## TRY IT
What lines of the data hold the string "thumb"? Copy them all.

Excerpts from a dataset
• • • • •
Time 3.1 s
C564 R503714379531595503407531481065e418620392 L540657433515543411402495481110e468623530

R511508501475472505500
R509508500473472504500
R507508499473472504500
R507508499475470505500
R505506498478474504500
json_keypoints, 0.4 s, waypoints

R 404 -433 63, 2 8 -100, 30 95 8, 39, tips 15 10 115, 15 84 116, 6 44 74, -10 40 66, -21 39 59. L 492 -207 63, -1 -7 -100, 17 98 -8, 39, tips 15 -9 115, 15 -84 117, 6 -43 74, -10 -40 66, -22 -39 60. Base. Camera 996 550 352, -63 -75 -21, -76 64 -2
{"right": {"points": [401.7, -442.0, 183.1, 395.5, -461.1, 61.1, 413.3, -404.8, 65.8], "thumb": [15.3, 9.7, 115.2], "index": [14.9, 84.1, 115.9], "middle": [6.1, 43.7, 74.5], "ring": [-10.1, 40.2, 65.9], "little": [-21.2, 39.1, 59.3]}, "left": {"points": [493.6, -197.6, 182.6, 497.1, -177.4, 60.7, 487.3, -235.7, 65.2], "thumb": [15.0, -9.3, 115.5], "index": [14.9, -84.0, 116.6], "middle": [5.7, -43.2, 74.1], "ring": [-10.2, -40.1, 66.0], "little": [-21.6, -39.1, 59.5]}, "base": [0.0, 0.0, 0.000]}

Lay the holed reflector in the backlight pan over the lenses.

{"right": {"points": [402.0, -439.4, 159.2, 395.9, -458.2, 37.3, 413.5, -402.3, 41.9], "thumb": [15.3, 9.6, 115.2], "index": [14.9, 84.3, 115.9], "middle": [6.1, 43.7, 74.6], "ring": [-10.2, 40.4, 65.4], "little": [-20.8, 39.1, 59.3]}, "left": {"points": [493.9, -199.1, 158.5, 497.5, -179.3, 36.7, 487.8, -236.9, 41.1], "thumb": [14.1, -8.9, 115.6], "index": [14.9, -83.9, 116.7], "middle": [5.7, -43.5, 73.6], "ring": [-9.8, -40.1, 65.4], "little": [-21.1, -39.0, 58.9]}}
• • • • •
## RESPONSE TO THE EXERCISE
{"right": {"points": [401.7, -442.0, 183.1, 395.5, -461.1, 61.1, 413.3, -404.8, 65.8], "thumb": [15.3, 9.7, 115.2], "index": [14.9, 84.1, 115.9], "middle": [6.1, 43.7, 74.5], "ring": [-10.1, 40.2, 65.9], "little": [-21.2, 39.1, 59.3]}, "left": {"points": [493.6, -197.6, 182.6, 497.1, -177.4, 60.7, 487.3, -235.7, 65.2], "thumb": [15.0, -9.3, 115.5], "index": [14.9, -84.0, 116.6], "middle": [5.7, -43.2, 74.1], "ring": [-10.2, -40.1, 66.0], "little": [-21.6, -39.1, 59.5]}, "base": [0.0, 0.0, 0.000]}
{"right": {"points": [402.0, -439.4, 159.2, 395.9, -458.2, 37.3, 413.5, -402.3, 41.9], "thumb": [15.3, 9.6, 115.2], "index": [14.9, 84.3, 115.9], "middle": [6.1, 43.7, 74.6], "ring": [-10.2, 40.4, 65.4], "little": [-20.8, 39.1, 59.3]}, "left": {"points": [493.9, -199.1, 158.5, 497.5, -179.3, 36.7, 487.8, -236.9, 41.1], "thumb": [14.1, -8.9, 115.6], "index": [14.9, -83.9, 116.7], "middle": [5.7, -43.5, 73.6], "ring": [-9.8, -40.1, 65.4], "little": [-21.1, -39.0, 58.9]}}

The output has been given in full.